Para antropolog dan ahli teori sosial, seperti Durkheim dan ahli warisnya, melihatnya sebagai produk yang muncul dari interaksi individu, tidak diakui oleh mereka yang berkepentingan, dan dieksternalisasi, dengan kata lain transformasi spontan dari titik tetap endogen dari proses sosial dalam titik tetap eksogen, yang bagaimanapun mereka tidak menafsirkannya sebagai ilusi yang mengasingkan, seperti halnya Marxisme, namun sebagai reifikasi yang membebaskan. Berikut adalah bagaimana Durkheim sendiri merumuskan tesis ini ketika ia mencatat dan membenarkan sifat agama dari hukum pidana:
Saat kita menuntut pemberantasan kejahatan, bukan diri kita sendiri yang ingin kita balas, tapi sesuatu yang sakral yang kita rasakan kurang lebih membingungkan di luar dan di atas kita. Kami memahami hal ini dengan cara yang berbeda tergantung pada waktu dan lingkungan; terkadang itu adalah gagasan sederhana, seperti moralitas, kewajiban; paling sering, kita mewakilinya dalam bentuk satu atau lebih makhluk konkret: nenek moyang, keilahian. Inilah sebabnya mengapa hukum pidana tidak hanya pada dasarnya bersifat keagamaan, namun selalu mempunyai ciri religiusitas tertentu; Tentu saja, gambaran ini hanyalah ilusi; memang diri kita sendirilah yang membalas dendam dalam artian, kita memuaskan diri kita sendiri, karena hanya pada diri kita sendirilah perasaan tersinggung itu ditemukan. Tapi ilusi ini perlu. ;
Fatamorgana ini tidak dapat dihindari, dalam satu atau lain bentuk, hal ini akan terjadi selama masih ada sistem yang represif. Karena, jika tidak, yang ada hanyalah perasaan kolektif dengan intensitas yang biasa-biasa saja dalam diri kita, dan, dalam hal ini, tidak akan ada lagi rasa sakit. Oleh karena itu, adalah salah untuk menyerang karakter penebusan yang bersifat kuasi-religius ini dan menjadikannya semacam superfetasi parasit. Sebaliknya, itu merupakan elemen integral dari kalimat.

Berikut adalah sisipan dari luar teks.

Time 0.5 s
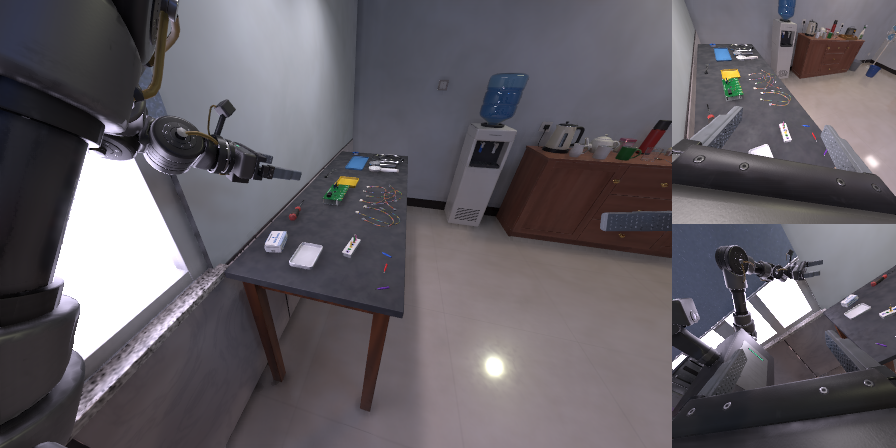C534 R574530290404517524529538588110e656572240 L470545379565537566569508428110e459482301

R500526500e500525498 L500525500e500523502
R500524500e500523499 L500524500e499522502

Hipotesis ini mempunyai cakupan yang lebih umum dan mungkin tidak kehilangan kekuatan apa pun. Agama bisa masuk ke dalam krisis dan tidak ada satu pun bentuk krisis yang dapat dijamin akan bertahan, namun krisis agama terjadi pada masyarakat yang kohesinya terjamin. Hukum ini sama kuatnya dengan hukum alam lainnya. Di luar semua keinginan, tidak diragukan lagi hal ini merupakan pembenaran tertinggi atas sikap keagamaan dan jaminan kelestariannya.